One thought on “Course Correction: Has the Liberty Way Been Changed Too Much?

  1. Here is the thing. There are rules in the workplace, in resturants and in society. I think that setting boundries as a Christian institution demonstrates consistency. There are certain standards that are set by the university to set them “apart from the world.” I find that the whining from the students is a sign of immaturity. At West Point and VMI, we never lowered the standards. By being accepted into these intitutions, you are expected to meet the set standards. These standards are set not only by tradition, but by the successful traits these students carry into life.

    Honestly, I think that Liberty lowering the bar is selling out who they are. If you want to drink, you can goto a school that allows it.

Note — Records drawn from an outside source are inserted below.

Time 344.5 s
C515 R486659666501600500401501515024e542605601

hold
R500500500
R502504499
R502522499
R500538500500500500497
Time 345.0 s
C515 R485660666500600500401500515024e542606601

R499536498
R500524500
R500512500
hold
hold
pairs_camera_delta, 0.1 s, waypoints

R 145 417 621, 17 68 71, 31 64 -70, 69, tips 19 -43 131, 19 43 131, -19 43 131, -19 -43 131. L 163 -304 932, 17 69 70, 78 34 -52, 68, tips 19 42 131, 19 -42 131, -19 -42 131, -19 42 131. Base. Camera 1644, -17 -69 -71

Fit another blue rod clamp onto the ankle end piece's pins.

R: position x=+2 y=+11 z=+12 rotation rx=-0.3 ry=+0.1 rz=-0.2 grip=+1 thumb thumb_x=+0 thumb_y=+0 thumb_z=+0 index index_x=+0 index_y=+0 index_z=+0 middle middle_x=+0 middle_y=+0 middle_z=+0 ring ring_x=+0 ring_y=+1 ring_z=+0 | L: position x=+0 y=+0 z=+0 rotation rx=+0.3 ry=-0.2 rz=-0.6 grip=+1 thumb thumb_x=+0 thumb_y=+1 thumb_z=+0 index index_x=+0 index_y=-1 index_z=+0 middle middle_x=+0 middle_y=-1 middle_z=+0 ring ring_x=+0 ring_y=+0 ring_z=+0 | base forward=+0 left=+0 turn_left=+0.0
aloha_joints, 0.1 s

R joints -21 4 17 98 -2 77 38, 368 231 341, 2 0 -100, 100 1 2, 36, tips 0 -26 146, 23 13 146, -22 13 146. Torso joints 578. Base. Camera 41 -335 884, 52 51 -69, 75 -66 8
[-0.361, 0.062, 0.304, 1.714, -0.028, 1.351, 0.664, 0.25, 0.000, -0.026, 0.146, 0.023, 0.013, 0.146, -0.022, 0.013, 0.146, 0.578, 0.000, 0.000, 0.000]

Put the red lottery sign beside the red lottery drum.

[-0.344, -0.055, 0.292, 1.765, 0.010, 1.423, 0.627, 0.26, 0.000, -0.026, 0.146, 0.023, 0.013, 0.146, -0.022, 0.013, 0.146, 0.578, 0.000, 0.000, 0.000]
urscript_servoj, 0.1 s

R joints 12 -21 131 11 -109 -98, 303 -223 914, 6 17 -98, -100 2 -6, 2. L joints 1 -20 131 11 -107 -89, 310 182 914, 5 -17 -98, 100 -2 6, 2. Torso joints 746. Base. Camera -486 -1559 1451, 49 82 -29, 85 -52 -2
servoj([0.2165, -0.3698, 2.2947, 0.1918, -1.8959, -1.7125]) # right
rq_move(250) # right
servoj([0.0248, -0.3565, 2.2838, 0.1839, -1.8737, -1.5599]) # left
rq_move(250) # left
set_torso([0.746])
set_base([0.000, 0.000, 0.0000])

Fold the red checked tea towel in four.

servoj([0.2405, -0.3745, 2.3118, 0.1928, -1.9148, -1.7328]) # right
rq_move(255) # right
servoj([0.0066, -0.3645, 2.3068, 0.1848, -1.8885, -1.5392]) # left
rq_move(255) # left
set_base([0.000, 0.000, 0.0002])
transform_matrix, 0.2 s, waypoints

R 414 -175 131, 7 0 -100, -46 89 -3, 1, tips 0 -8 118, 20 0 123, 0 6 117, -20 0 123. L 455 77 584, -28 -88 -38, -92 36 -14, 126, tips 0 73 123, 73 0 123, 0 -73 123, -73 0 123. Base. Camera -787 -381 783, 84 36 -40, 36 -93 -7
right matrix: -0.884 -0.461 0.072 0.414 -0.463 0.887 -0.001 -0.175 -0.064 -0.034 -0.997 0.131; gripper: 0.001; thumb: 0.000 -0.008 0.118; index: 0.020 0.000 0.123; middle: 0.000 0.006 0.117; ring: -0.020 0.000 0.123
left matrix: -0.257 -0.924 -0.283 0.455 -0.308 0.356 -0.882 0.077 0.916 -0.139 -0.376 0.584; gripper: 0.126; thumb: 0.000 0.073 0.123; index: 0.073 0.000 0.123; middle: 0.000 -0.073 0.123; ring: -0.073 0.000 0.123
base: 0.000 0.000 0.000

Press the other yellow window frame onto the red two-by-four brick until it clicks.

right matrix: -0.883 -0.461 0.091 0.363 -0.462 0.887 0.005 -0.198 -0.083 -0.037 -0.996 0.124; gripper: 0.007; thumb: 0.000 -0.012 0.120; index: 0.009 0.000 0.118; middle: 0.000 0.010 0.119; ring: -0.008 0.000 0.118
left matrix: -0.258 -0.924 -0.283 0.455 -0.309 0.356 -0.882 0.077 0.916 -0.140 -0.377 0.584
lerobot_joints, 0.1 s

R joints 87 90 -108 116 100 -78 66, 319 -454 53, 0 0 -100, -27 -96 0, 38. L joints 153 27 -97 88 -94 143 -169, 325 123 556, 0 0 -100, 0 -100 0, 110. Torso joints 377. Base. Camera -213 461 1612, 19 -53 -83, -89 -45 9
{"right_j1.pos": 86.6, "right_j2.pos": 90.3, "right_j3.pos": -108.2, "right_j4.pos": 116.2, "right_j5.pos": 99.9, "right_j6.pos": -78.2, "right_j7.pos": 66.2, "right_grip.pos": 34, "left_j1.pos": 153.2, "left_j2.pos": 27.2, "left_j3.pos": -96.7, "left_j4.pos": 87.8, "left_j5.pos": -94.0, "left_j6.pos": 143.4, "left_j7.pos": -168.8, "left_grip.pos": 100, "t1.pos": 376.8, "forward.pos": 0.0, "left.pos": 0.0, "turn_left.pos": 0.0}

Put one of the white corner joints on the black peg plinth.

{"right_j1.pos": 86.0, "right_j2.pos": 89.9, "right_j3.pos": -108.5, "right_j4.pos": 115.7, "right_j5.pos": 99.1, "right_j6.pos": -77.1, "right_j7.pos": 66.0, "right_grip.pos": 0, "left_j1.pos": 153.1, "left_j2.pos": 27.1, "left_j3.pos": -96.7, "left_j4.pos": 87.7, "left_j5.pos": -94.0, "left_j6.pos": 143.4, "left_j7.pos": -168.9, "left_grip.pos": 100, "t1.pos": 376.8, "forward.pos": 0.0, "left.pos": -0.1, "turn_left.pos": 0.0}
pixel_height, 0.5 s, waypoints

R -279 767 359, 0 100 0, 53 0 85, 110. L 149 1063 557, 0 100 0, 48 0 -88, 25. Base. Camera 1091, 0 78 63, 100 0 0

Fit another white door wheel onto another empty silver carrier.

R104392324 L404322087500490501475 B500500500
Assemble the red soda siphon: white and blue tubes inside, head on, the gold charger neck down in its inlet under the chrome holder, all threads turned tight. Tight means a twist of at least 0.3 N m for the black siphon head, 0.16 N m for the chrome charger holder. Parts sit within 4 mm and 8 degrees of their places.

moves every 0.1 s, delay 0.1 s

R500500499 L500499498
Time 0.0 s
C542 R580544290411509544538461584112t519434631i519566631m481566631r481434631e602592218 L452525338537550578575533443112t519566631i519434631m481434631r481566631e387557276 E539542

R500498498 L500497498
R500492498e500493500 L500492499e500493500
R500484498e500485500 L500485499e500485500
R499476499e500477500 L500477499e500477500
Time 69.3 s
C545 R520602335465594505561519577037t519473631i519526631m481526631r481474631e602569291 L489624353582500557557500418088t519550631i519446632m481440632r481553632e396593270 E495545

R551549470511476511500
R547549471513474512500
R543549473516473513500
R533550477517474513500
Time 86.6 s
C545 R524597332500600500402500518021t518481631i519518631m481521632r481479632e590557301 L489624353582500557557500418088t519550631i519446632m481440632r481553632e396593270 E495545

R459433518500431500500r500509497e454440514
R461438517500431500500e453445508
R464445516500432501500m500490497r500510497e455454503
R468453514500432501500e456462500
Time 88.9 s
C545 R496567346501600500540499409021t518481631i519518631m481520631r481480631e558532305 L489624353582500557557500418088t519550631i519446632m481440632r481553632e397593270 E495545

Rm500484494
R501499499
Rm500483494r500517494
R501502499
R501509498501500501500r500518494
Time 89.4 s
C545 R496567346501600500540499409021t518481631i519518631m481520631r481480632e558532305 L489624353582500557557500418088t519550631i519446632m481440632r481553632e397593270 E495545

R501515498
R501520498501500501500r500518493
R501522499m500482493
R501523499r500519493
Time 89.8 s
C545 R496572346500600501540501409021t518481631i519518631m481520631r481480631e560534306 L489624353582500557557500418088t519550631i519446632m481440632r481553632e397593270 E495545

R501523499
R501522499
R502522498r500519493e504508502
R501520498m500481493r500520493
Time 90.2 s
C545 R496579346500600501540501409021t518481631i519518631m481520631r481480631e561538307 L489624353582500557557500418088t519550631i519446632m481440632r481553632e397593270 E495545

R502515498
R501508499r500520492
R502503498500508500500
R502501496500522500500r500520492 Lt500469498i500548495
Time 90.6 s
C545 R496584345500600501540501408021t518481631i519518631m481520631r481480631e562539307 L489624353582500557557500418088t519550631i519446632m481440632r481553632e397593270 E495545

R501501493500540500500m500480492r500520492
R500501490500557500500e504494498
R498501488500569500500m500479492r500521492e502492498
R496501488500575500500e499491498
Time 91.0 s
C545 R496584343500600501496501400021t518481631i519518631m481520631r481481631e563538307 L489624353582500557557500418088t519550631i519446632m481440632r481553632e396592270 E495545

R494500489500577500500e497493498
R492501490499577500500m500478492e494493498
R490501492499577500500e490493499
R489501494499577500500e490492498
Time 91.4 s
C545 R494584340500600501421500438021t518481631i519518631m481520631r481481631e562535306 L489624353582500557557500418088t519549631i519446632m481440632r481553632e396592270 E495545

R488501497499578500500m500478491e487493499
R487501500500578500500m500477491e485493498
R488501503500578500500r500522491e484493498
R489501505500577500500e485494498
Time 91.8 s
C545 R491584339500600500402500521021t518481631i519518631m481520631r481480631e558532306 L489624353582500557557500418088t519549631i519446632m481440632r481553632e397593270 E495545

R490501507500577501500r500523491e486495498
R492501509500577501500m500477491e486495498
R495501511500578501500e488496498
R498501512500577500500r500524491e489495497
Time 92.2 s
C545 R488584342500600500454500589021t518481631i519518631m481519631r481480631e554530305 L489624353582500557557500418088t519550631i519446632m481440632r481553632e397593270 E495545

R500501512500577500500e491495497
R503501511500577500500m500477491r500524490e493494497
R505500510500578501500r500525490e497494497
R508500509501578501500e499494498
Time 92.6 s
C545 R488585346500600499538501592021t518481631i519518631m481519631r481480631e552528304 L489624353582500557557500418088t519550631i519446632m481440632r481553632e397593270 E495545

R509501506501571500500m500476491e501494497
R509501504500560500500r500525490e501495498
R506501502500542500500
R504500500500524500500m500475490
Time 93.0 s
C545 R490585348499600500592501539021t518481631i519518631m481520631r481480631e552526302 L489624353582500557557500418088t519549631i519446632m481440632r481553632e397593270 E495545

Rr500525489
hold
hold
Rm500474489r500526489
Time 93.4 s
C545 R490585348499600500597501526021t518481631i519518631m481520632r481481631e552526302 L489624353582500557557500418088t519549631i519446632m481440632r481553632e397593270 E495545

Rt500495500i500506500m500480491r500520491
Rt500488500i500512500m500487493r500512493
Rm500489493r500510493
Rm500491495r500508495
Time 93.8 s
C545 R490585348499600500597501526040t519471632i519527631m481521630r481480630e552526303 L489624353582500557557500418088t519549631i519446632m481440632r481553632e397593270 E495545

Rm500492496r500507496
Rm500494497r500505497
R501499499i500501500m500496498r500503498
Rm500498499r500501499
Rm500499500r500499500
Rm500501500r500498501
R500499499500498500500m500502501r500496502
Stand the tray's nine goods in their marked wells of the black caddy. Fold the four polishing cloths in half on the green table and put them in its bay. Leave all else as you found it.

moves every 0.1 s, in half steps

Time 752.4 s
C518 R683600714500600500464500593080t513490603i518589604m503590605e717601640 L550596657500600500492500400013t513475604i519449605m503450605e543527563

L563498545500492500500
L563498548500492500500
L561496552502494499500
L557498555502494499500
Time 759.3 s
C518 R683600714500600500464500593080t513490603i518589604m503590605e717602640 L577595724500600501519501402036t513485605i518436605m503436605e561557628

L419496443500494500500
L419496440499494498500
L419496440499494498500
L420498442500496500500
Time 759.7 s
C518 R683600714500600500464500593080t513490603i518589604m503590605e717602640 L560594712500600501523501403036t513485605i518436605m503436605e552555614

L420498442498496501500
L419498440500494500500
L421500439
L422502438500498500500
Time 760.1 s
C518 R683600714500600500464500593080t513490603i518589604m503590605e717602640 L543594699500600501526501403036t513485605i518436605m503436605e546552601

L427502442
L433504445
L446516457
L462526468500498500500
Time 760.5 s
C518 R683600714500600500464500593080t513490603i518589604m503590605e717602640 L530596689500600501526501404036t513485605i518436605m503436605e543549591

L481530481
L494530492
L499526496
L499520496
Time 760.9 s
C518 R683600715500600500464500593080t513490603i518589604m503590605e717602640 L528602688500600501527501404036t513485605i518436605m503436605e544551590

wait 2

If you want to dance, be in coed dorms…by all means, apply to a school that allows it.

    I think that Liberty needs to set the bar high because those students are being measured by the world. Paul taught us to be in the world, but not of the world. Whether you like it or not, Christians are being watched for consistency in their standards and beliefs. In fact, Toby Mac could have easily gone secular like many Christian bands. At one point, DC Talk was becoming popular on secular stations and they were asked to tone down the message. Toby would not.

    Again, I go back to West Point and VMI. They set the bar high for their students because they produce leaders, both militarily and in industry. They are trusted and have impecible credibility. These qualities are learned through living a life that is not ordinary. Should a Christian university have such high standards too without them being call legalistic?